Dir: Ang Lee, 2005. Starring: Heath Ledger, Jake Gyllenhaal, Michelle Williams, Anne Hathaway, Randy Quaid. Gay Cinema.

When you find yourself a fan of a certain actor or filmmaker, isn't it great when you're actually alive at the turning point in their careers? Sounds like a simple and/or silly statement but I, for one, seem to come across the majority of filmmakers and stars late in their careers or after their deaths, which makes accessing their movies a real pain sometimes. When it comes to Ang Lee, I was always impressed by his universal characters and themes. Eat Drink Man Woman is one of the strongest dark comedies from East Asia that I've seen in a while. Likewise, I'd been following the careers of Ledger (Monster's Ball, The Dark Knight) and Williams (Dawson's Creek, Blue Valentine) for some time. The news of them acting in the same film was very exciting, as was the addition of Gyllenhaal and Hathaway, both of whom I'd seen around, but not enough of. When I discovered that the plot circulated two gay lovers, I was a little reluctant. I'd seen The Wedding Banquet, another of Lee's films with a gay theme, and thought that it would be similar. Not that the mentioned film is a bad one, but its execution was very exclusive to a gay male audience, and people who enjoy your typical drama. Most dramas don't exactly move me. In the very least, I think it helps to have been in a similar situation with the characters in the film. Regardless of my feelings, Lee is a director that I like, so I went to see Brokeback Mountain on its opening weekend. From start to finish, I was transfixed and truly unprepared for the experience.

Ennis Del Mar (Heath Ledger) and Jack Twist (Jake Gyllenhaal) are two strangers looking for work. Ennis is a ranch hand and young Jack is a rodeo enthusiast who rides occasionally. Though both have little to no experience with jobs of great complexity, they meet for the first time and find themselves accepting a job herding sheep across a mountain. Their boss Joe Aguirre (Randy Quaid) has little patience with his new employees and gives them a little rundown before sending them off to a task that will stretch across several seasons. The two men are exact opposites and find it difficult to relate. Ennis is reserved, quiet, and practical. His only interest is getting the job done well and returning home to his fiance. Jack is loudmouthed and chatty, and certainly more friendly than Ennis. This part of the film is considerably slower, taking its time to reveal the mountain terrain of Wyoming. That calm is disrupted when the food rations they collect, which consist mainly of beans and soup, grow tiresome, and the weather changes from summer to fall, then a harsh winter.
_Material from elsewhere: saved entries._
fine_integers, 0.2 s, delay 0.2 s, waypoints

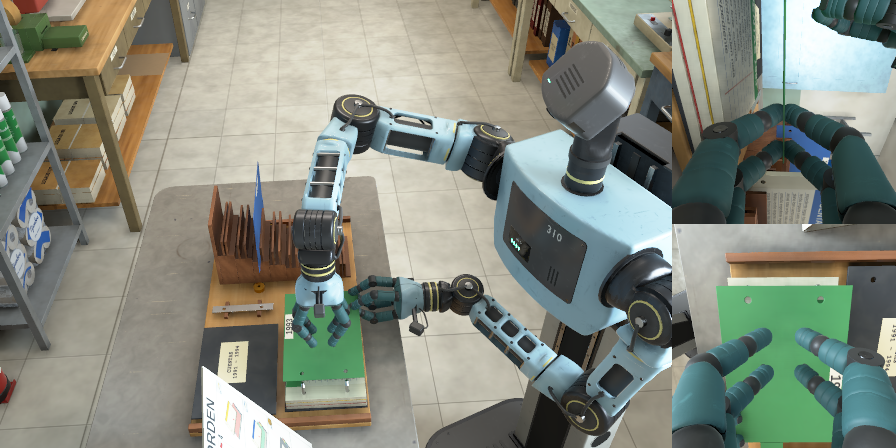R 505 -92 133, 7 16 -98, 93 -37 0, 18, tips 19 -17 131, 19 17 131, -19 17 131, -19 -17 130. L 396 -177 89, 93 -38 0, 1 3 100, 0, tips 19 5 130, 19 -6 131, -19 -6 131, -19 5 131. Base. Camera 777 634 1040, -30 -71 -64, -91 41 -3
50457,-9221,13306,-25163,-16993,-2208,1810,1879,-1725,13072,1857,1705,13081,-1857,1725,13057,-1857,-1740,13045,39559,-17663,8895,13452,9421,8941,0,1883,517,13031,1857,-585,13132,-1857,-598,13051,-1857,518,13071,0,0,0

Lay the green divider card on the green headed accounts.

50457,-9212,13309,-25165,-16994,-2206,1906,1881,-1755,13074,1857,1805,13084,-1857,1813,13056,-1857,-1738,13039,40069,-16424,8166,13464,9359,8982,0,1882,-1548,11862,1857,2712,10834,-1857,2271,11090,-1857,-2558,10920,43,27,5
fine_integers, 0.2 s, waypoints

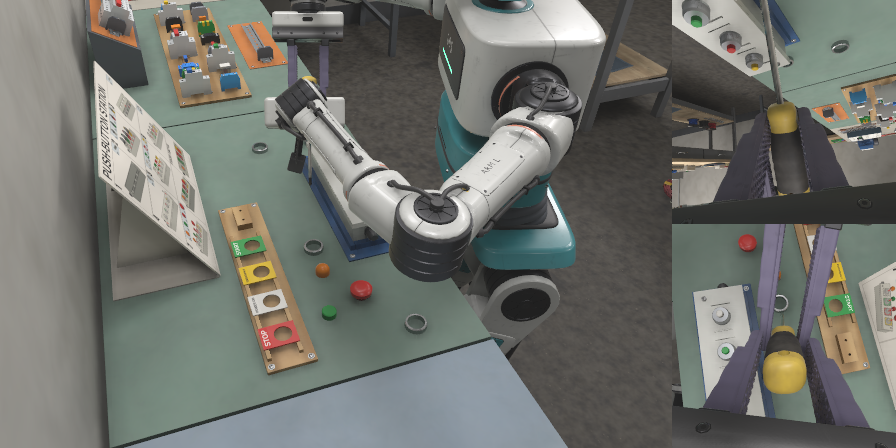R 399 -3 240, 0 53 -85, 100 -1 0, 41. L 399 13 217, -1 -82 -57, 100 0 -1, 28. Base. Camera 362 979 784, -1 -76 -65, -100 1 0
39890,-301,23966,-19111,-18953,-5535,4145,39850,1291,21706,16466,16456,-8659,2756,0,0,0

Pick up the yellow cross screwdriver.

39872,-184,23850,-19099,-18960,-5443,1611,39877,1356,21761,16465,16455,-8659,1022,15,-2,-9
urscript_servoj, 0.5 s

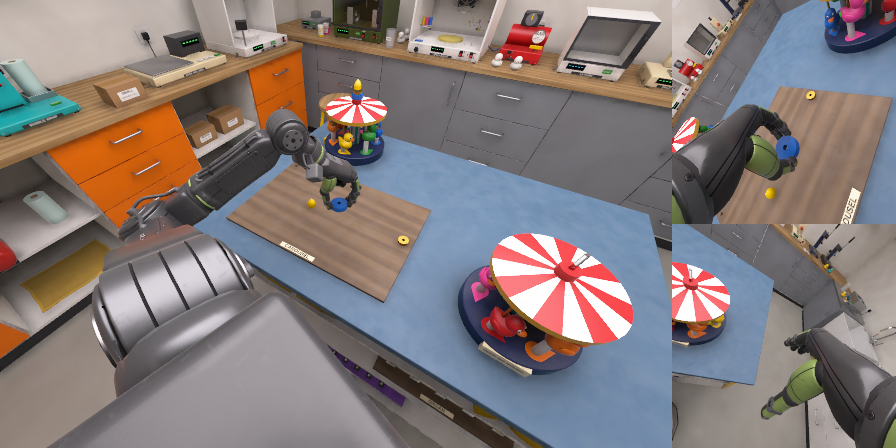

The two men socialize, but don't exactly grow close; eventually the job requires that they distance themselves and watch over the mass herd from different areas. One night they decide to stay together on the camp and end up having sex. The morning after brings about denial and mixed feelings between them, but regardless, a bittersweet romance ensues. At the end of their job, the two part on bad terms and try to go about their lives.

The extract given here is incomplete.